Hypothesis: In aged bone marrow, expansion of CHIP‑derived hematopoietic stem cells elevates secretion of extracellular vesicles enriched in miR‑21 and miR‑155, which suppress ferroportin (Fpn) expression in marrow adipocytes. Reduced Fpn causes intracellular iron overload that triggers ferroptosis in these adipocytes, releasing damage‑associated molecular patterns (DAMPs) that shift the mesenchymal stromal cell balance toward adipogenesis and inhibit osteoblast differentiation. The resulting adipogenic niche secretes elevated M‑CSF and inhibits erythropoietic support, exacerbating anemia despite adequate systemic iron stores. Moreover, adipocyte‑derived DAMPs potentiate EPO receptor signaling on osteoclasts, amplifying the bone‑resorptive response to high‑dose EPO therapy.

Predictions:

1. Aged mice with CHIP mutations will show decreased Fpn protein specifically in CD45‑Ter119‑PDGFRα⁺ marrow adipocytes, accompanied by increased lipid peroxidation (C11‑BODIPY⁺) and ferroptotic cell death.
2. Genetic or pharmacologic restoration of Fpn in adipocytes (using adipocyte‑specific Fpn overexpression or the iron chelator deferoxamine) will reduce ferroptosis, increase osteoblast numbers (Osterix⁺ cells), and improve erythroid progenitor colony‑forming unit‑erythroid (CFU‑E) counts without altering serum EPO levels.
3. Administration of the ferroptosis inhibitor ferrostatin‑1 to aged CHIP mice will mimic the effects of Fpn rescue, attenuating EPO‑induced trabecular bone loss (micro‑CT BV/TV) while maintaining or enhancing hemoglobin recovery after sub‑maximal EPO dosing.
4. In vitro, conditioned medium from ferroptotic adipocytes will suppress osteoclastogenesis inhibition by osteoblasts and increase M‑CSF secretion; neutralizing HMGB1 (a key DAMP) will rescue osteoblast‑osteoclast coupling.

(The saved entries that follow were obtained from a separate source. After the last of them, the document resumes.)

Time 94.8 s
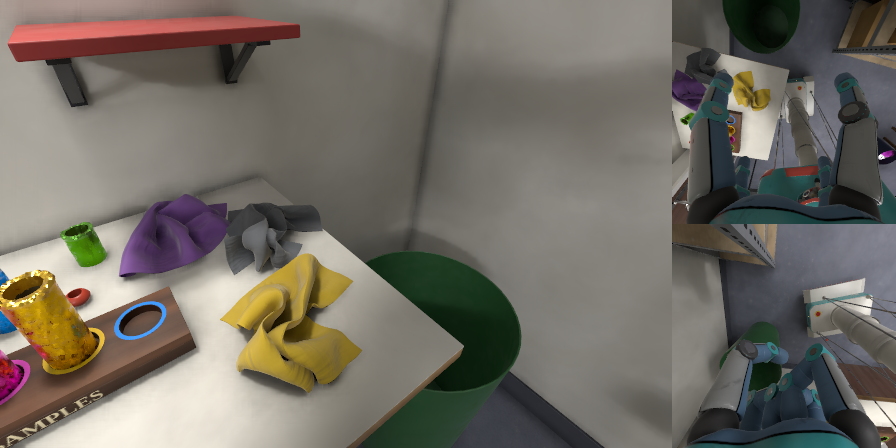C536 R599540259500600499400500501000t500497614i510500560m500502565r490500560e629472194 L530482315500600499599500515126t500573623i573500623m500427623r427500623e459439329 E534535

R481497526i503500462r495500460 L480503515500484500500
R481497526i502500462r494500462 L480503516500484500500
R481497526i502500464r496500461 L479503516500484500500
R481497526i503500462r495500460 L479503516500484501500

Experimental approach: Use Vav‑Cre‑driven DNMT3A R882H mice to model CHIP, combine with Adipoq‑Cre‑ERT2;Fpn^fl/fl for adipocyte‑specific Fpn deletion or rescue. Assess marrow iron distribution (Perls’ Prussian blue + quantitative MRI), adipocyte ferroptosis (flow cytometry for Annexin V⁺/C11‑BODIPY⁺), osteoblast/adipocyte ratios (flow cytometry for lineage markers), CFU‑E assays, and bone microarchitecture after EPO (250 U/kg, thrice weekly) ± ferrostatin‑1 (1 mg/kg, i.p.). Statistical comparison across groups will test whether rescuing adipocyte ferroptosis normalizes erythropoiesis and uncouples EPO therapy from bone loss.

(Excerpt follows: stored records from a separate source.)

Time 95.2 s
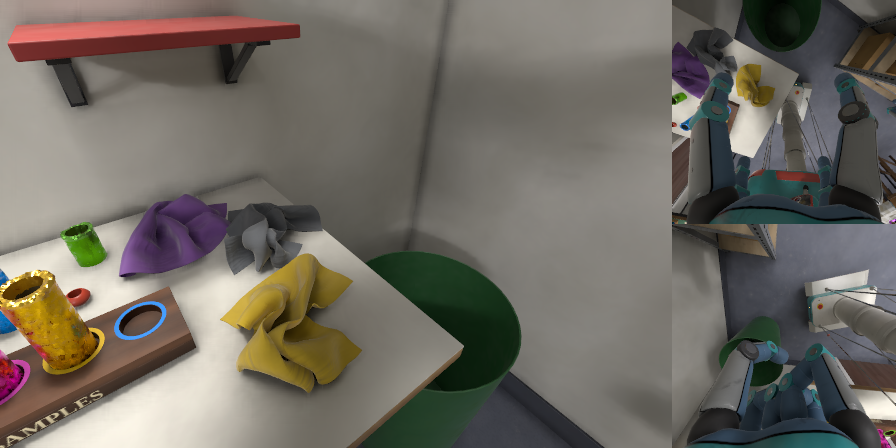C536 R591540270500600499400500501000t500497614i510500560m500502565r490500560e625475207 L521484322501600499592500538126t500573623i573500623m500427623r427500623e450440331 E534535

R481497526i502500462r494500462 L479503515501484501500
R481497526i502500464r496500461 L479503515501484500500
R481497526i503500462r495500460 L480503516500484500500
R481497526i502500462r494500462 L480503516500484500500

Falsification: If adipocyte Fpn levels are unaltered in CHIP aged marrow, or if ferroptosis inhibition fails to improve erythropoiesis or bone outcomes despite verified target engagement, the hypothesis would be refuted, prompting investigation of alternative CHIP‑mediated mechanisms (e.g., direct cytokine signaling).

This model integrates iron dyshomeostasis, clonal hematopoiesis, niche remodeling, and the paradoxical bone effects of EPO, offering a testable route to dissociate hematopoietic benefit from skeletal harm in elderly anemia.